Retta memainkan jemarinya. Sesekali melirik Rose dengan tatapan teduh.“ Dan kau tahu, aku juga sempat melakukan percobaan bunuh diri,” ucapnya membuat Retta tercengang. Rose terlihat sumringah saat meceritakannya. Ia menggenggam erat tangannya.
“Lalu?” tanya Retta penasaran. Rose menatap Retta sendu. Menepuk bahunya.
“Anakku menangis. Aku menunda aksiku. Aku sadar, meski hidupku tak berguna, kita tak seharusnya menyerah. Masih ada seseorang yang membutuhkan kehadiran kita. Termasuk kamu,” ujarnya sebelum Lucia memanggilnya. Retta tersenyum sinis. Di dunia ini, ia tidak yakin ada yang membutuhkannya. Mungkin itu akan berhasil di kehidupan selanjutnya. Jikalau ia terlahir normal, tidak setengah gila, pikirnya
Moli sangat akrab dengan Lucia. Anjing kecil itu begitu penurut. Lucia begitu bahagia. Tetapi, itu tidak bertahan lama. Anjing kecil itu mengalami kejadian mengerikan. Ia terjatuh saat mengambil bola di dekat tangga darurat. Tubuhnya terpelanting dengan darah segar mengalir di mulut dan telinganya.
Lucia begitu syok. Ia pingsan seketika. Rose yang sedang memasak di dapur langsung lari. Ia berteriak meminta pertolongan. Tangan Rose bergetar. Lucia sudah dianggapnya anak sendiri. Perasaannya berkecamuk. Pikiran-pikiran gila bergilian memacu otaknya. Bagaimana kalau Lucia tiada?
Rose mengangkat tubuh mungilnya ke kasur. Segera memanggil ambulance. Keringat dingin membasahi tubuhnya. Seragam elok yang selalu dibanggakannya itu berubah lusuh. Rose mencoba menghubungi tuannya. Tersambung, tetapi tidak diangkat. Kemungkinan, ia sedang memperesentasikan proyek barunya di depan petinggi perusahaan.
Ambulance akan sampai lima belas menit lagi. Rose berusaha membangunkan Lucia dengan menepuk pipinya.
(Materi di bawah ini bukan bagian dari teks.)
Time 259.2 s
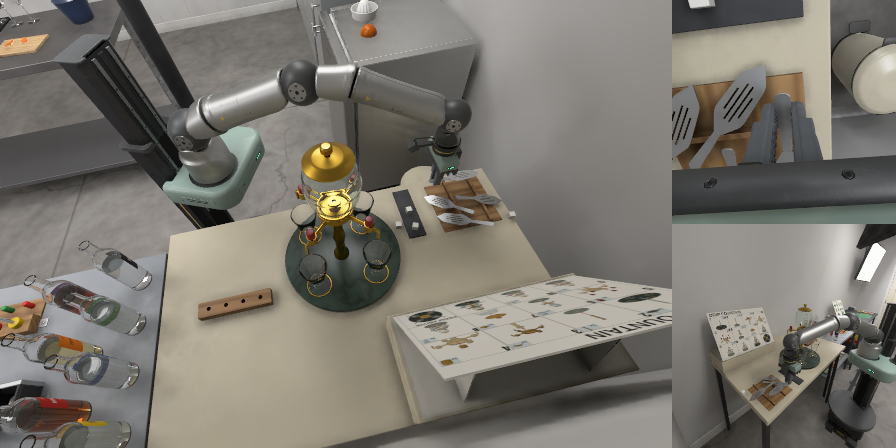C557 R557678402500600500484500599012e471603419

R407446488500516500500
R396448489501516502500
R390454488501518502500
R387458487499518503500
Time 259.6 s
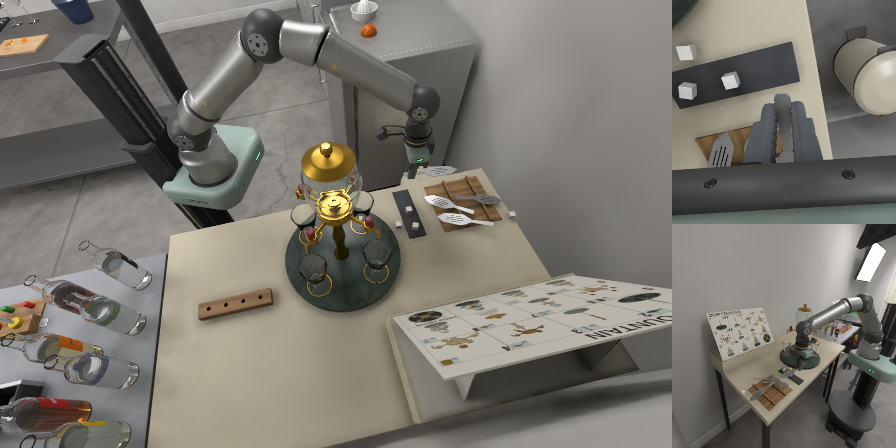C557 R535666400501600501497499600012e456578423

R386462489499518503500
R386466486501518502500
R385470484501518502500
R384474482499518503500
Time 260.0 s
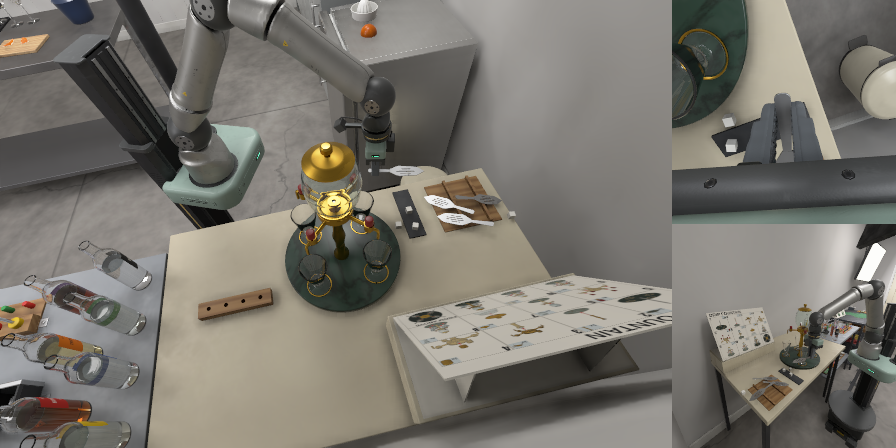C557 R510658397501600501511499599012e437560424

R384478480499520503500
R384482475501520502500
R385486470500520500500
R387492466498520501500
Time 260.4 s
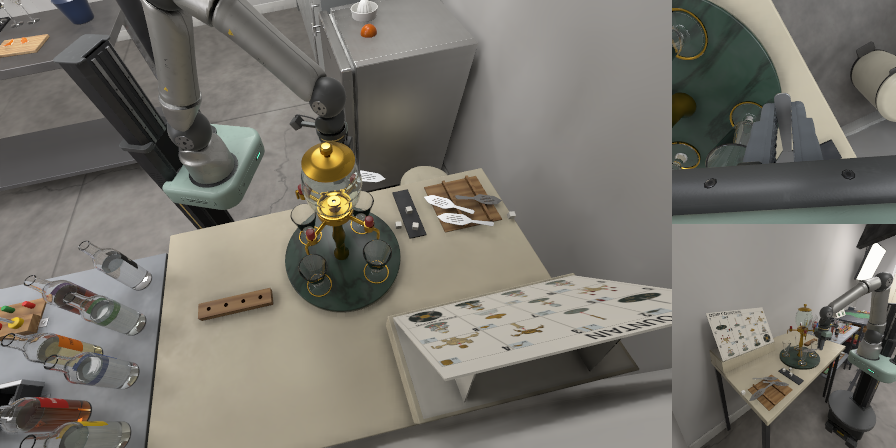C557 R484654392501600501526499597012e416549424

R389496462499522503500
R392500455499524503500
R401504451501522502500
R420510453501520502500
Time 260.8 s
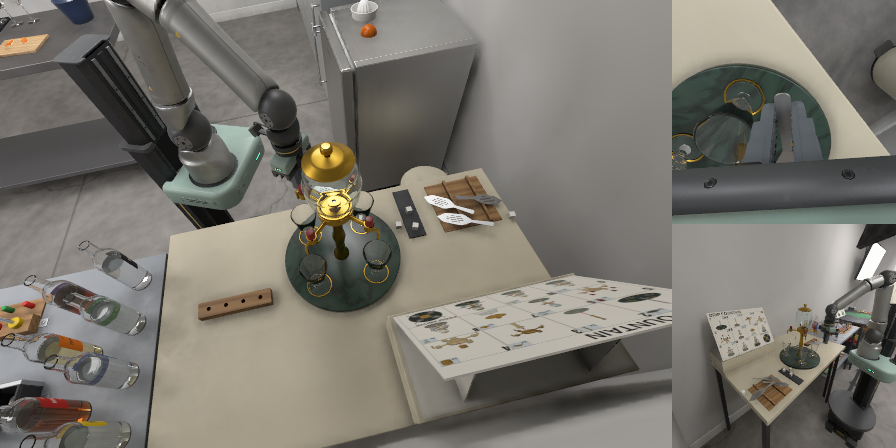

Wajah gadis itu meringis kesakitan. Sesekali, bulir air menetes dari ujung matanya. Rose melihat keluar apartemen. Kosong. Penghuni apartemen enggan keluar ikut campur. Apalagi hanya sebatas menengok bangkai anjing. Rose menatap Moli sejenak. Mengambil tubuhnya yang kaku dan segera memakamkannya di taman belakang. Ia tak lupa menaruh mainan kesukaannya di atas pusaran.”Istirahatlah, terkadang manusia lebih egois dari binatang. Aku harap di kehidupanmu selanjutnya, kau tidak dilahirkan sebagai manusia,” ucapnnya.
Sirine ambulan menyibak keheningan. Rose mengangkat tubuh Lucia perlahan. Menaruhnya ke atas tandu. Dan bergegas ke rumah sakit. Setelah kejadian itu, Lucia mengalami mimpi buruk. Setiap malam, Lucia berteriak tidak karuan. Orang tuanya memutuskan pindah untuk memulihkan mentalnya. Mereka percaya, jika Lucia berpindah tempat, ia bisa melupakan Moli. Itulah terakhir kalinya Retta melihat gadis kecil itu di lorong apartemenya. Begitu juga dengan Rose. Mungkin, ia kembali ke tempat asalnya di Inggris bersama kedua anak lelakinya. Atau bisa juga mengikuti keluarga Lucia kembali.